IL SACCOTTINO

Tempo di lettura: 2 minuti

IL SACCOTTINO

un racconto di Paolo Rocchigiani


 

Non c’era la solita calca al bar così riuscii a scegliere con calma. Ero arrivato in un orario in cui erano ancora ampie le golose possibilità  adagiate sul vassoio e nascoste dal coperchio di vetro: nessuno mi avrebbe impedito di portarmi via il mio saccottino al cioccolato.

Con la gioia negli occhi me lo feci incartare, presi un paio di tovagliolini e pagai senza necessità di avere il resto. No, lo scontrino era un optional, ma ero veramente di buon umore quindi, anche se al pensiero storsi un po’ il naso, alla fine ci passai sopra con la velocità del fulmine. Sole, temperatura fresca e colazione appagante: tutto andava per il meglio. Mi concessi il tragitto più lungo per tornare a casa proprio per assaporare a pieno quella bella giornata: mi piaceva andare in giro di mattina presto, avevo la sensazione di avere più tempo del normale a disposizione e tutto aveva la rassicurante aria di normalità avvolta in una patina che sapeva di “nuovo”, non usato. In prossimità del cancello del giardino ebbi la solita esitazione su quale chiave scegliere tra le due praticamente uguali. Focalizzandomi su quale non scegliere, automaticamente trovai quella giusta; un movimento rapido e fui dentro.

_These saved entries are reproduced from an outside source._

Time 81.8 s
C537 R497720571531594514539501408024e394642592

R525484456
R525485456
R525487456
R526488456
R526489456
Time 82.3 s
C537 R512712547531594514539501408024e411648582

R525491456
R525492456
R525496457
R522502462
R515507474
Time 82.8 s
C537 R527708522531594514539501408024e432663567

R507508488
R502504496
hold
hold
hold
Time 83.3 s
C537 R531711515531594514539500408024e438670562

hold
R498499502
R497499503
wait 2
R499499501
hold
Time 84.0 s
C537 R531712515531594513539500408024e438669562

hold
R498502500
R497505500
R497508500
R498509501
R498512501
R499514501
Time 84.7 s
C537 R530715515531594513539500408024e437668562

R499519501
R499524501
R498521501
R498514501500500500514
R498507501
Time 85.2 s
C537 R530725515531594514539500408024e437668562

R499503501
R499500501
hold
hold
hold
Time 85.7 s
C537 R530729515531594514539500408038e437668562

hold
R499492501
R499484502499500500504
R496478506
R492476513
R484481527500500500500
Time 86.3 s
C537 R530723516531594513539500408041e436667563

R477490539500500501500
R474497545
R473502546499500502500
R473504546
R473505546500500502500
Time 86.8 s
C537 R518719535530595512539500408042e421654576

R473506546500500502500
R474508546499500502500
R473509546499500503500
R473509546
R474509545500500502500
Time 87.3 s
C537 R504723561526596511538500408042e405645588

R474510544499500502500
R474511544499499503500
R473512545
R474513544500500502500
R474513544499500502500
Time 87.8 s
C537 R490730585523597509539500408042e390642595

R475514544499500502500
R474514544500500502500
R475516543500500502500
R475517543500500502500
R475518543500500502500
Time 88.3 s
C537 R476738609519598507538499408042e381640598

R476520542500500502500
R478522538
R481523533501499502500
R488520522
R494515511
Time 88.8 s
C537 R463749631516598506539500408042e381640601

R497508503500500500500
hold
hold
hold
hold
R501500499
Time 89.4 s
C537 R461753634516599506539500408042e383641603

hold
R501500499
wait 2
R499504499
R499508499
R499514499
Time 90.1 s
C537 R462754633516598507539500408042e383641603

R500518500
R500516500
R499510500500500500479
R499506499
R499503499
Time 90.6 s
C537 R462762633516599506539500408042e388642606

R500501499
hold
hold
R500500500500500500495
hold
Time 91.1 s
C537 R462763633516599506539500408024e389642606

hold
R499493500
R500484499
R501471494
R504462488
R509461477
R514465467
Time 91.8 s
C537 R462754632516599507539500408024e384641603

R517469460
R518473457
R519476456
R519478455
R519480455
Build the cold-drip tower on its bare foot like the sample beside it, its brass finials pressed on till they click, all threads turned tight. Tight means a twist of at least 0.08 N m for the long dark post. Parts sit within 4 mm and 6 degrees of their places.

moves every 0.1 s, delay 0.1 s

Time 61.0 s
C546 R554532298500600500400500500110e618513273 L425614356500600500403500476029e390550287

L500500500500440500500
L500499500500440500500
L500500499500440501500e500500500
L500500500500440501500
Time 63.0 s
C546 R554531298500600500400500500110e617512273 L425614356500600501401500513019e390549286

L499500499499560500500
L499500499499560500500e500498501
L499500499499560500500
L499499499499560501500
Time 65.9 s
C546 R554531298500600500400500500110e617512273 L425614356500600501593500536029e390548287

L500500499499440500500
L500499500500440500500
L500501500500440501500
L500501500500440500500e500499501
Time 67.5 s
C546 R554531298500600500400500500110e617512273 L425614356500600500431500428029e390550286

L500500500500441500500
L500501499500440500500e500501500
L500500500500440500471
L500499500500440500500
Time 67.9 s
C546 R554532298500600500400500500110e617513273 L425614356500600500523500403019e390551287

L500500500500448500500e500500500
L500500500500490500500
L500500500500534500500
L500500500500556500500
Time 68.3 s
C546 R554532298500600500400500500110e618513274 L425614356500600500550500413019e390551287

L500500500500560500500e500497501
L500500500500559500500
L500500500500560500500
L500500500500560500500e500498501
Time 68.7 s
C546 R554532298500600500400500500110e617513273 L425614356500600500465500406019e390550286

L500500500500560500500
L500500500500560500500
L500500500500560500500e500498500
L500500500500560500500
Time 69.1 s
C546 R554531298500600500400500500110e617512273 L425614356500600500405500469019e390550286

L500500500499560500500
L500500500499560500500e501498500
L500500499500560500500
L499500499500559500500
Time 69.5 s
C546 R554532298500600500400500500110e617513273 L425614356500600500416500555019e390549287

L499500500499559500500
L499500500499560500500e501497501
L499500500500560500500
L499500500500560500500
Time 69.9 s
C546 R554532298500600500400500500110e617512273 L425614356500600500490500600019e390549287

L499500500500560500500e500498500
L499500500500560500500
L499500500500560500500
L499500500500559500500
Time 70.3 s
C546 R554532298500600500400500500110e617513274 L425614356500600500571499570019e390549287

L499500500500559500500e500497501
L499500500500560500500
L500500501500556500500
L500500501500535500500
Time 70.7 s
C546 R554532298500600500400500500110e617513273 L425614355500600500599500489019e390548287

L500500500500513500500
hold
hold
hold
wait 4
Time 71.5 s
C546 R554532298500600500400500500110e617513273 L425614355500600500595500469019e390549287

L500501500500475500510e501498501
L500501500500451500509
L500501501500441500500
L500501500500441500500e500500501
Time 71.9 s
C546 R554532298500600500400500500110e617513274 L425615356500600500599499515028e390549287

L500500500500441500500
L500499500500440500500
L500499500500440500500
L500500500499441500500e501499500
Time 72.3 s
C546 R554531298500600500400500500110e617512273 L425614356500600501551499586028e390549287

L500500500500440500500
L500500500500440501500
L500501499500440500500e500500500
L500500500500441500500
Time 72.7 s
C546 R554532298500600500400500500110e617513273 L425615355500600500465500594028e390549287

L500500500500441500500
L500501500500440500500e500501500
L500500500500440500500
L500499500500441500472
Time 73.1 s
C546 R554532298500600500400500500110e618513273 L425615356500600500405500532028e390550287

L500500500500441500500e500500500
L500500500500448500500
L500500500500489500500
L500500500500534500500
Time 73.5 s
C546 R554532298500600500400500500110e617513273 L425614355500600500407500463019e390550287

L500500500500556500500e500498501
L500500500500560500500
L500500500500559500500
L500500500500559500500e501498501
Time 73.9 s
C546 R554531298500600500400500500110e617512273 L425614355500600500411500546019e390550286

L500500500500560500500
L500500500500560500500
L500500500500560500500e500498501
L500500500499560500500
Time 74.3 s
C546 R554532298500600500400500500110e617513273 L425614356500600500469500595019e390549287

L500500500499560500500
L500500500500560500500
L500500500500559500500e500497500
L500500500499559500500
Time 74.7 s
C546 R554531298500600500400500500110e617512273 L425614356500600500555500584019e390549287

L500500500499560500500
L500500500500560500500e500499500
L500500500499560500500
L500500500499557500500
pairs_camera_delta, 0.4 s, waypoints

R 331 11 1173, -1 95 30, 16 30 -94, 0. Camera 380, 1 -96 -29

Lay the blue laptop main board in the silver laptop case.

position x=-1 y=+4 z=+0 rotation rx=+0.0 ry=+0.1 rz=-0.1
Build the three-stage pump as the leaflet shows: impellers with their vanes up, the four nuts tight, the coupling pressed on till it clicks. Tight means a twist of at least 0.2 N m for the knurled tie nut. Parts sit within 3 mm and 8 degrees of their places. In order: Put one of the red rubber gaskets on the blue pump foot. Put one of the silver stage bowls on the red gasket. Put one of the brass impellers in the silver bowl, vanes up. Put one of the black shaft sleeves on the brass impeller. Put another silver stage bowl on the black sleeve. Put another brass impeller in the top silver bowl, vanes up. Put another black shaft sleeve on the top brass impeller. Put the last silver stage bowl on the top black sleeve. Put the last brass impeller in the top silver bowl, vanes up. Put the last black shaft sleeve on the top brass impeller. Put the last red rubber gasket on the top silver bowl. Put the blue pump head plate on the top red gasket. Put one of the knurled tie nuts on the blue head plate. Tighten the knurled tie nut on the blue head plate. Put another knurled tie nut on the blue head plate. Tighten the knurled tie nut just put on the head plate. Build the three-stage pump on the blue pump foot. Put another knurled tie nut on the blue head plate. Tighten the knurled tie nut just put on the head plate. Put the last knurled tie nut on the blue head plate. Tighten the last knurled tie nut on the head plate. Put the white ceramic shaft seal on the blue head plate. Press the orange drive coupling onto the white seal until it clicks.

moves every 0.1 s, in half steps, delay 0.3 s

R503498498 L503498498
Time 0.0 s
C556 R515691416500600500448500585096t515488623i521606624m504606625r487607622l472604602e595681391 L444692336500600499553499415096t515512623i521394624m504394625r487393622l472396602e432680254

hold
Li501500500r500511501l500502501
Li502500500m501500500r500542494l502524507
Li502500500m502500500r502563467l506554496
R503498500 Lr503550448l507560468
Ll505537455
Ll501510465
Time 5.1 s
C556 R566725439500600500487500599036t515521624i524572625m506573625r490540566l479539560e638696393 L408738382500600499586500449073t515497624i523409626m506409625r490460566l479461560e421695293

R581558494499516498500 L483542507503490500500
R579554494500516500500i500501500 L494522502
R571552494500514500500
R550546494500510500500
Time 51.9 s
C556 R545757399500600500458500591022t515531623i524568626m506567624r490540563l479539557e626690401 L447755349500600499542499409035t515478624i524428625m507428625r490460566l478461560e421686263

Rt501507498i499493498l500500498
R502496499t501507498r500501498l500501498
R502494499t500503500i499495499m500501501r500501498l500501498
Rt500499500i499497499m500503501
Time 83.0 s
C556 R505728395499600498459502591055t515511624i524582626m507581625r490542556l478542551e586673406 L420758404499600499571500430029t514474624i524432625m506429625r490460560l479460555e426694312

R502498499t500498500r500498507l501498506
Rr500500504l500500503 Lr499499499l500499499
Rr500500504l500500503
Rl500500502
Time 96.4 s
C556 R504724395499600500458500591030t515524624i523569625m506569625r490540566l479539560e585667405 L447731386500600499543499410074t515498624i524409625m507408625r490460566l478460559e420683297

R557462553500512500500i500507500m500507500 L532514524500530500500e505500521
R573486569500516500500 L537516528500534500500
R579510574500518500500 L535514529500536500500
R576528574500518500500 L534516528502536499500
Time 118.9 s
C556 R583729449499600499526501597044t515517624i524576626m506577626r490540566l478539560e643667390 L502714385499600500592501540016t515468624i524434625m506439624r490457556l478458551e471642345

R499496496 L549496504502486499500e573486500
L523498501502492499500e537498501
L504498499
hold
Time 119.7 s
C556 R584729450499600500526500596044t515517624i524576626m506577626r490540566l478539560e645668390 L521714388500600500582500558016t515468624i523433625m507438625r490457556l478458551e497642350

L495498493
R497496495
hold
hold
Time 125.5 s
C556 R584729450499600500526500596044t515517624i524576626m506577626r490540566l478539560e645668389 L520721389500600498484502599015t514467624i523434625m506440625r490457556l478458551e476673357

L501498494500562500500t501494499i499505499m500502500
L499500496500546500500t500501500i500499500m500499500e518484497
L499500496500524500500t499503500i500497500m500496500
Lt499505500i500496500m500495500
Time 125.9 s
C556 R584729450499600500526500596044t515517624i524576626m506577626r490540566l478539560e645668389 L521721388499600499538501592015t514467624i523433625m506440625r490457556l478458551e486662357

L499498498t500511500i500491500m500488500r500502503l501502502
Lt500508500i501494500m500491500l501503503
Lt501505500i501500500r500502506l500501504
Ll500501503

Un’occhiata automatica alla cassetta delle lettere come scusa per prendere le altre chiavi e poi entrai chiudendomi alle spalle il portoncino. Fischiettando un motivo familiare scesi le scale di ferro che portavano allo scantinato; l’odore del fagottino cercò di corrompermi mentre invadeva il piccolo locale. Canticchiando per avere maggiori speranze di distrarmi, azionai il portachiavi che avevo ancora in mano. Dal solito punto sul pavimento si manifestò l’apertura circolare allargandosi senza sforzo.  Nel passaggio leggermente obliquo che si creò si formarono le solite scale e allora cominciai a ridiscendere. Man mano che scendevo, il tunnel alle mie spalle si chiudeva  non lasciando alcuna traccia visibile dell’avvenuta apertura. Dal basso intanto una fredda luce illuminava di riflesso i miei passi. Arrivai velocemente alla fine della discesa, al laboratorio e, mentre le apparecchiature si accendevano avendo percepito la mia presenza, mi accomodai sulla poltrona ergonomica per gustarmi finalmente il mio tanto agognato saccottino. Buonissimo.

Sullo schermo centrale cominciarono ad aprirsi diverse finestre mentre sui due laterali prendevano forma le solite mappe. Avevo ancora il gusto del cioccolato quando dei segnali cominciarono a lampeggiare su una finestra radar appena aperta. Mentre mi alzavo per verificare i messaggi del Comando, squillò il cellulare. Era Gus che mi diceva che tutto il gruppo si sarebbe visto quella sera al Poco per una cover band degli AC/DC . Senza esitazione confermai la mia presenza mentre contemporaneamente leggevo i messaggi che stavano invadevano tutti gli schermi. Uhmm, forse avrei fatto tardi all’appuntamento.

Raccolsi le idee per un istante e quindi iniziai la sequenza di apertura del gate. Mentre l’energia veniva accumulata e il passaggio dimensionale cominciava ad attivarsi, scelsi dall’armadio della “sicurezza” un fucile al plasma e presi il mio fidato zainetto tattico. Col fucile in spalla, illuminato dalla crescente energia proveniente dal varco, attesi che il gate fosse totalmente operativo. Lossy mi avvertì che tutto era pronto per le coordinate appena codificate. Controllai l’ora e, pensando che forse ci sarebbe stata bene anche una bomba alla crema, varcai il passaggio freddamente splendente come una stella in miniatura.